Cass
A private LLM assistant built on the Claude Agent SDK, running unattended on my homelab. It is my personal AI staff — a chief of staff, a sysadmin, a researcher, and an inbox filter all at once. It is online right now, and it does not require my supervision.
What it does
I talk to Cass through an iOS app and a web UI at x.cwfrazier.com. It has access to my calendar, my mail, my finances (via Plaid), my home network, my homelab, my AWS account, my contacts, my iMessage and Signal archives, my browser sessions, and my voice line.

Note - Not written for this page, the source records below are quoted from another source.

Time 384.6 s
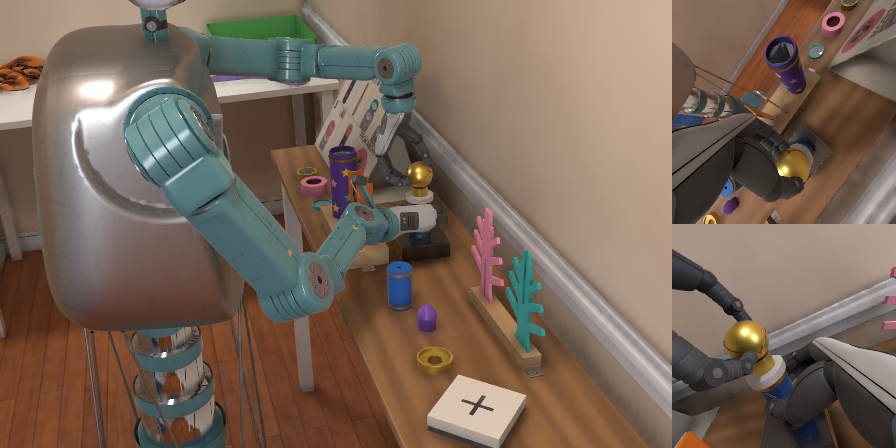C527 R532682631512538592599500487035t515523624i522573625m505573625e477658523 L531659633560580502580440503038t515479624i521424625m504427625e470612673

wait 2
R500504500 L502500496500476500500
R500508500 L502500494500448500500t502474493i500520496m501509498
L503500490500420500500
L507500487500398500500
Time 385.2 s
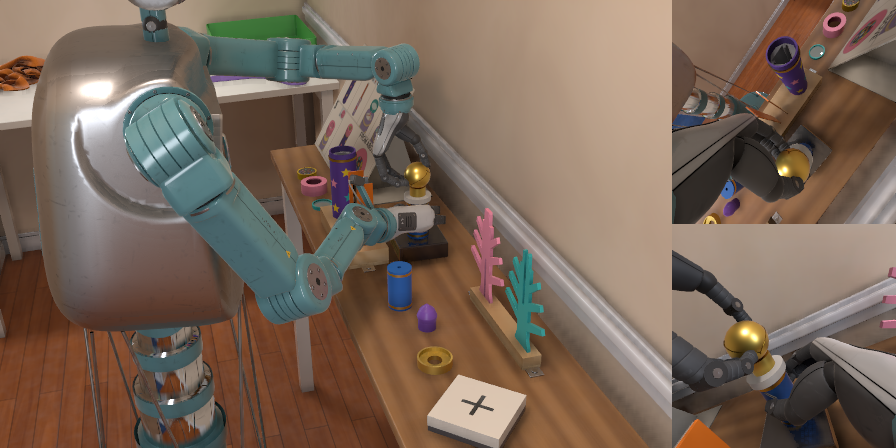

It books haircuts, places phone calls, drafts blog posts, drains my todo list, restarts services when they fall over, and surfaces what I need to know about my day on a schedule I never have to maintain.
It is a personal AI that I built for myself, with the level of integration depth that you can only justify when the audience is exactly one person.
Why I built it
I wanted to find out what an assistant looks like when there is no privacy concern, no enterprise-grade access-control problem, no shared-tenant complexity, and a single user it can know everything about. I also wanted a place to do agent engineering at production stakes without paying production costs — a place to find out which decisions hold up when they have to run unsupervised for months.
Architecture
Runtime
FastAPI on a Proxmox LXC container (192.168.1.59), behind nginx with Let's Encrypt at x.cwfrazier.com. The Claude Agent SDK is the reasoning loop. The bundled claude CLI ships with the SDK and authenticates against my Claude Max subscription via OAuth, which is how I keep the cost of the assistant essentially flat regardless of usage.

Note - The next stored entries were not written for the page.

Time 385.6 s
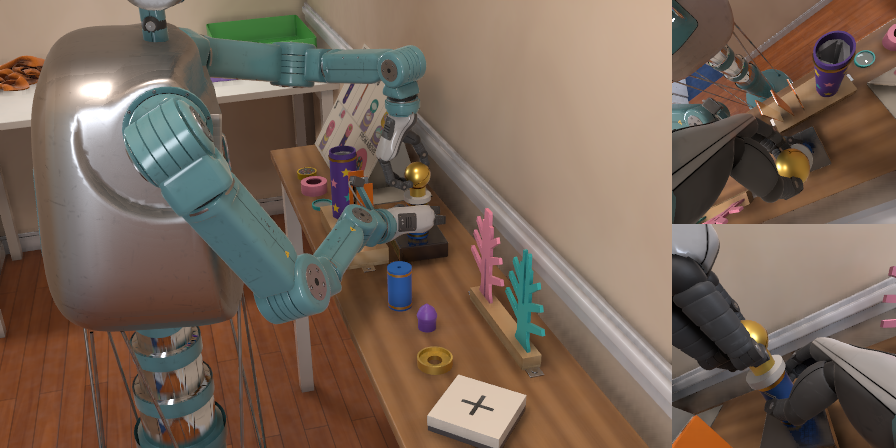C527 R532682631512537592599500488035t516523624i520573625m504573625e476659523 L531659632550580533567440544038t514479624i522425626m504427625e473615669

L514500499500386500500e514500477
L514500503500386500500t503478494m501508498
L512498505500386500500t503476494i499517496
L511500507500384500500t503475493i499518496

Persistent memory (MCP server)
I built a custom MCP server backed by DynamoDB that gives Cass long-term memory across sessions. It has typed topics, hot vs cold tiers (hot entries auto-load each session; cold entries are searched on demand), full-text search, and conversation indexing. New facts are written by Cass itself with no human in the loop — phone numbers, preferences, project state, debugging gotchas, family relationships, finances. The memory has grown to thousands of typed entries and is the single most valuable component of the system.
Auto-router
Not every request needs the full Claude Max + full tools path. A lightweight router classifies the incoming message and dispatches to either the full agent (with the complete tool catalog), a cheap Haiku path (via the Anthropic API), or a direct API call for trivial completions. The router also handles rate-limit fallback: if the Claude Max session is exhausted, the same request seamlessly re-runs through the cheap API path, and the user never sees a failure.
Tools (~30 custom)
Mail integration
Every Chester-owned domain has its MX pointed at AWS SES. Inbound mail lands in S3, kicks off a Lambda that writes structured rows into DynamoDB, classifies the message, and forwards a copy to Gmail as a write-only backup. Cass queries the DDB index for any email-related task — "did I get the appointment confirmation," "show me everything from my CPA in May," "summarize today's inbox." The mail layer doubles as the audit trail for any outbound Cass sends (BCC to a dedicated alias).
Outbound voice and SMS
Two-way SMS goes through AWS End User Messaging on a registered toll-free number, with inbound replies routed back into the same Cass conversation that initiated the thread. Voice calls go through Amazon Connect; the call is recorded automatically and the recording lands in S3 30 seconds after disconnect, where it can be transcribed or replayed. Cass uses these for real-world tasks — confirming reservations, calling the vet, dealing with utility companies.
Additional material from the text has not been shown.